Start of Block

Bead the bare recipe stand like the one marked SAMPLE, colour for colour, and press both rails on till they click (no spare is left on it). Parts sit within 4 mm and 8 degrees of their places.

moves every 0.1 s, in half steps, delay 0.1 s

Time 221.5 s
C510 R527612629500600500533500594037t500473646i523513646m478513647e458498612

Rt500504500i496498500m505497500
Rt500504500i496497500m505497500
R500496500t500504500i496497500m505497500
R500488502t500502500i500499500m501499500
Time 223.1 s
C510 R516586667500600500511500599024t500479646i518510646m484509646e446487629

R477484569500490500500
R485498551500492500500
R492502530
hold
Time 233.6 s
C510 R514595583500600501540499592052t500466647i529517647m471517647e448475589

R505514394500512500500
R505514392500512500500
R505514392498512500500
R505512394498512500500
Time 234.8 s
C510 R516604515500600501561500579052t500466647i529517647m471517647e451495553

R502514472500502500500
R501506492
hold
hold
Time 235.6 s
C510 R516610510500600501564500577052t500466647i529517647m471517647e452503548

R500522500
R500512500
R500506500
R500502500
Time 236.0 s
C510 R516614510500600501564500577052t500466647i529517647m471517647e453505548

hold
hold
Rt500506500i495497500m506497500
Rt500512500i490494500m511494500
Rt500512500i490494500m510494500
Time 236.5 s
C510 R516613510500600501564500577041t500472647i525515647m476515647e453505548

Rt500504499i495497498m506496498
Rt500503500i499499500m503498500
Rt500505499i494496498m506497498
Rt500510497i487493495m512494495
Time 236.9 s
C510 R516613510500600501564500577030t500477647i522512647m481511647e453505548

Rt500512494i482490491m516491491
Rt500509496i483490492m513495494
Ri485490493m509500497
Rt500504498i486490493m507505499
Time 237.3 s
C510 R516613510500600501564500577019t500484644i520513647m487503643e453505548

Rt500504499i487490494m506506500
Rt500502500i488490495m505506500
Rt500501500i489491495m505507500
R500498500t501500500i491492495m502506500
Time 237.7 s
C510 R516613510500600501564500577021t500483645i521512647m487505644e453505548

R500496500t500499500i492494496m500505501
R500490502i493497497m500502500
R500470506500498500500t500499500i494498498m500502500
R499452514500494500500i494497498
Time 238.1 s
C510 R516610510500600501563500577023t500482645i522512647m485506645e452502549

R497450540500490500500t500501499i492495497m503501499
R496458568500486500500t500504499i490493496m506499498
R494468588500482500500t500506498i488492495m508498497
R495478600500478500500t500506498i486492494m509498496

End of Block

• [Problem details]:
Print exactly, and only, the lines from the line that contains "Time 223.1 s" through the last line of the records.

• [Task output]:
Time 223.1 s
C510 R516586667500600500511500599024t500479646i518510646m484509646e446487629

R477484569500490500500
R485498551500492500500
R492502530
hold
Time 233.6 s
C510 R514595583500600501540499592052t500466647i529517647m471517647e448475589

R505514394500512500500
R505514392500512500500
R505514392498512500500
R505512394498512500500
Time 234.8 s
C510 R516604515500600501561500579052t500466647i529517647m471517647e451495553

R502514472500502500500
R501506492
hold
hold
Time 235.6 s
C510 R516610510500600501564500577052t500466647i529517647m471517647e452503548

R500522500
R500512500
R500506500
R500502500
Time 236.0 s
C510 R516614510500600501564500577052t500466647i529517647m471517647e453505548

hold
hold
Rt500506500i495497500m506497500
Rt500512500i490494500m511494500
Rt500512500i490494500m510494500
Time 236.5 s
C510 R516613510500600501564500577041t500472647i525515647m476515647e453505548

Rt500504499i495497498m506496498
Rt500503500i499499500m503498500
Rt500505499i494496498m506497498
Rt500510497i487493495m512494495
Time 236.9 s
C510 R516613510500600501564500577030t500477647i522512647m481511647e453505548

Rt500512494i482490491m516491491
Rt500509496i483490492m513495494
Ri485490493m509500497
Rt500504498i486490493m507505499
Time 237.3 s
C510 R516613510500600501564500577019t500484644i520513647m487503643e453505548

Rt500504499i487490494m506506500
Rt500502500i488490495m505506500
Rt500501500i489491495m505507500
R500498500t501500500i491492495m502506500
Time 237.7 s
C510 R516613510500600501564500577021t500483645i521512647m487505644e453505548

R500496500t500499500i492494496m500505501
R500490502i493497497m500502500
R500470506500498500500t500499500i494498498m500502500
R499452514500494500500i494497498
Time 238.1 s
C510 R516610510500600501563500577023t500482645i522512647m485506645e452502549

R497450540500490500500t500501499i492495497m503501499
R496458568500486500500t500504499i490493496m506499498
R494468588500482500500t500506498i488492495m508498497
R495478600500478500500t500506498i486492494m509498496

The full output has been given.